Subclause 6.4.1, "Keywords"



5 Comments

  1. Really long identifiers are bad anyway, from a human-factors perspective.  Two 31-character identifiers that differ only in the 20th character are likely to be mistaken for each other, and take too long to comprehend when reading the code.

  2. I've updated this rule to reference bullet 14 of Appendix J but in hindsight I'm not 100% sure the two are necessarily related.

    One insidious problem, one that could potentially be exploited, is with identifiers that aren't "visible" in the same scope but that are declared to have external linkage. For example, suppose file a.c contains the following definition of function square():

    /* a.c */
    int square(int x) { return x * x; }
    

    while file b.c contains this definition:

    /* b.c */
    double square(double i) { return x * x; }
    

    Linking these two translation units together causes a violation of bullet 14 regardless of whether the two functions are "visible" in the same scope. In fact, if they were visible, the violation would be easily detected by any compiler and diagnosed, but when they're not it typically couldn't be, which is where the undefined behavior comes in.

    On the other hand, the cases described in this rule would, in all likelihood, lead to compiler or linker errors (and thus not represent a security flaw).

    1. Dan Quinlan, who sometimes participates in this group, has a paper on "Support for Whole-Program Analysis and the Verification of the One-Definition Rule in C++" The One-Definition Rule (ODR) violation states that types and functions appearing in multiple compilation units must be defined identically. So apparently, this is a problem in C++ but I'm not sure if it extends to C or not.

      1. Yes, in C++, when permitted, multiple definitions must be token-by-token identical. For example, if square() were defined inline, it would have to expand to same set of lexical tokens in each translation unit.

        The closest requirement I can find in C is:

        J.5.11 Multiple external definitions

        There may be more than one external definition for the identifier of an object, with or without the explicit use of the keyword extern; if the definitions disagree, or more than one is initialized, the behavior is undefined (6.9.2).
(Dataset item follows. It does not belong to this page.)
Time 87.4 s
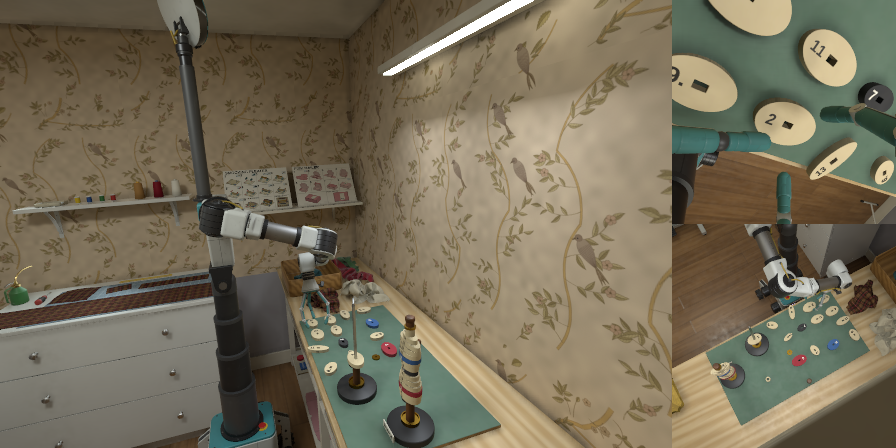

  3. Perhaps another NCCE would be opaque structures from different translation units.  Eg)

    // Foo.h
    typedef struct Foo_ Foo;
    Foo *create_foo(int x, int y);
    void print_foo(Foo *fp);
     
    // Foo.c
    #include "Foo.h"
    #include <malloc.h>
     
    struct Foo_ {
      int x;
      int y;
    };
     
    Foo *create_foo(int x, int y) {
      Foo *ret = (Foo *)malloc(sizeof(Foo));
      ret->x = x;
      ret->y = y;
      return ret;
    }
     
    // Bar.c
    #include "Foo.h"
    #include <stdio.h>
     
    struct Foo_ {
      int y;
      int x;
    };
     
    void print_foo(Foo *fp) {
      printf("x: %d, y %d\n", fp->x, fp->y);
    }
     
    // main.c
    #include "Foo.h"
     
    int main(void) {
      Foo *fp = create_foo(10, 20);
      print_foo(fp);
      return 0;
    }

    This would (potentially, given the UB) print x: 20, y: 10 instead of x:10, y: 20 while not providing a linking error in C.